Staff from the successful Cape York Kidney Care team: nurse practitioner Kimberley Withers, dietitian Kaylah Schroeter, Dr Natalie Pink and program manager Natasha Wellby. Photo: Torres and Cape Hospital and Health Service.
The findings are in – the Cape York Kidney Care (CYKC) team’s dialysis results and the region’s fight against serious kidney disease are clear for all to see.
Torres and Cape Hospital and Health Service (TCHHS) Dr Natalie Pink presented the data during the Cairns and Hinterland Hospital and Health Service Research Symposium on Friday, 12 September.

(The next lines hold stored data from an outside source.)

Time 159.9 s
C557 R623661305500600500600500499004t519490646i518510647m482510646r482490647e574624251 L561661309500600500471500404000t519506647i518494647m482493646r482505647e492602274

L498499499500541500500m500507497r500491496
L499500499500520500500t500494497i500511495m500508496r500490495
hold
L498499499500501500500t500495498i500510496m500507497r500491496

The study found the number of patients starting dialysis in the Western Cape had more than halved since the start of the CYKC service in 2020.
The Weipa-based clinicians deliver culturally centred kidney care to residents in six communities of the Western Cape region.
The CYKC team is made up of a rural generalist doctor, renal nurse practitioner, dietitian and Aboriginal and Torres Strait Islander health worker. They currently see about 400 patients across six communities – Aurukun, Pormpuraaw, Kowanyama, Napranum, Weipa and Mapoon.
Tertiary-based nephrologist, Dr Janelle Prunster supports the team remotely.
Dr Pink, a proud Nyikina woman, said the team’s unique transdisciplinary model, focusing on cultural safety and relationship building through clinical yarning, was a key driver to success.
“This service has been built on engagement with community members and key stakeholders about ways of delivering this service, so we have really good engagement and outcomes,” she said.
“We try and create a safe space where we can sit and yarn with the patient, talk about their life stories which gives comfort to open up about their health journey.
“It is often about us learning from their life experience, culture and knowledge of traditional ways of knowing and doing, rather than the other way around.”
The study found almost 40 people in the region from 2016 to 2019 started dialysis, compared to 18 since the CYKC program began.
Dr Pink said team members had been able to engage with patients on a downward trajectory with their kidney function and stabilise their condition.
The team travels to each community regularly throughout the year and Dr Pink is hopeful the program will expand to other regions of the Cape.
TCHHS executive director Medical Services Dr Marlow Coates said the program had been incredibly successful since its inception.
“As a health service we are focused on closing the gap and programs such as Cape York Kidney Care are a key way we can achieve this,” he said.
“The way this team has partnered with their communities to develop a culturally safe model which increases community engagement is fundamental in our region.”